Workers sort clothes at Goodwill in Hollywood. Other nonprofits contend… (Gary Friedman / Los Angeles…)

SACRAMENTO --Goodwill Industries of San Joaquin County in Stockton is trying to corner the market on used clothing, other charities are complaining, and the conflict has moved to Sacramento.

With many of its donations of used clothing and other goods coming from drop-off sites with attendants on duty, Goodwill wants to make it easier for property owners to get rid of rival collection boxes that sit unattended in parking lots and other locations.

As a result, it is pushing legislation written by Sen. Cathleen Galgiani (D-Stockton) that would limit the financial liability of property managers for removing the unattended boxes.

The boxes hurt Goodwill’s business, spokeswoman Sally Wooden said.
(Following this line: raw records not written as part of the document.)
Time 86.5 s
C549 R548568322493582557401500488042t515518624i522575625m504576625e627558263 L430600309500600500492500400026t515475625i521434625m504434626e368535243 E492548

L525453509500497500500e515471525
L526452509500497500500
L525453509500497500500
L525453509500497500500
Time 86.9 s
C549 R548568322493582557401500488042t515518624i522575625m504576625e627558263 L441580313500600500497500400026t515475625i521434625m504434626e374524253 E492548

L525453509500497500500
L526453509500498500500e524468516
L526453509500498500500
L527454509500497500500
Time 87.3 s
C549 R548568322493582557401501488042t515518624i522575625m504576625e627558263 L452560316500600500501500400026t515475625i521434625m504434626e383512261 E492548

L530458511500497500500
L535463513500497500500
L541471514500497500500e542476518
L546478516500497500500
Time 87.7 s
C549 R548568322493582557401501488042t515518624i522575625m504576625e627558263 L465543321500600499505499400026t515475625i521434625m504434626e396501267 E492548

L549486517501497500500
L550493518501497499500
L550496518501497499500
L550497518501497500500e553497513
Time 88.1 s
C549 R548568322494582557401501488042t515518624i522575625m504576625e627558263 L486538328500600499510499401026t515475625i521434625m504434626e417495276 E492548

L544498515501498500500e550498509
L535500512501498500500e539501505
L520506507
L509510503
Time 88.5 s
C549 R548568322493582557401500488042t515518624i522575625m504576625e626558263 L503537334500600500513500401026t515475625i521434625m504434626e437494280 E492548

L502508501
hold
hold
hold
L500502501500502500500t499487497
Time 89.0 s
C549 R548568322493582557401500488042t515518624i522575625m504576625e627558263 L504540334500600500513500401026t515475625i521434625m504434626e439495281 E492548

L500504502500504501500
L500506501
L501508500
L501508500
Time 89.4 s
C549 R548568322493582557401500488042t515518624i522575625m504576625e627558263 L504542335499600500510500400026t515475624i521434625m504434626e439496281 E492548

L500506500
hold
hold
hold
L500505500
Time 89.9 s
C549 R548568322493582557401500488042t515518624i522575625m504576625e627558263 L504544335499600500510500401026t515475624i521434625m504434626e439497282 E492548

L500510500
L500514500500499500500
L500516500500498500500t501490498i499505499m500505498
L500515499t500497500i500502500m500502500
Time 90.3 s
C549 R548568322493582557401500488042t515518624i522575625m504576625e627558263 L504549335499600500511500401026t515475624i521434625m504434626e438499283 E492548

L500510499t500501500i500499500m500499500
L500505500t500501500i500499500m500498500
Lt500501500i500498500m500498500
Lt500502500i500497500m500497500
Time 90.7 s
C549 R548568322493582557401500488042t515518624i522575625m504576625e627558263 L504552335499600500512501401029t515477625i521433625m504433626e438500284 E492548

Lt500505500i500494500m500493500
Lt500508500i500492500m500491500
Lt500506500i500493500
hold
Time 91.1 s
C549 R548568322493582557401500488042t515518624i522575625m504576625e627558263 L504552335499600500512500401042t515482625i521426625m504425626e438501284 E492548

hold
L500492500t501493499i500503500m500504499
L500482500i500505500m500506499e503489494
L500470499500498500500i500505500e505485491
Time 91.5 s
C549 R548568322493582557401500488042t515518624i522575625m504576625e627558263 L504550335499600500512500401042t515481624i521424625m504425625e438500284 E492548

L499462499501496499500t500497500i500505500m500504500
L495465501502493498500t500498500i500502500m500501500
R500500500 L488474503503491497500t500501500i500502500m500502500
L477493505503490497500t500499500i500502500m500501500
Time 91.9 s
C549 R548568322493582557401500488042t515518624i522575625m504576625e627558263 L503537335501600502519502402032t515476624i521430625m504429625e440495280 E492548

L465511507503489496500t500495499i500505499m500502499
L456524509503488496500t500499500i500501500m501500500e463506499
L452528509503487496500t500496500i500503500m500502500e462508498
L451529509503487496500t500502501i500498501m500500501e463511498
“Operators put a box in parking lots right in front of our stores, which confuses our donors,” she said. “In most cases, the textiles, shoes, etc., are shipped out of our community.”

But other nonprofits call Galgiani’s bill blatantly unfair. “Goodwill is trying to ice the competition,” said Jonathan Franks, a spokesman for D.A.R.E, a drug-education organization, and Planet Aid, which provides assistance to poor people overseas. Both groups maintain collection boxes around the state.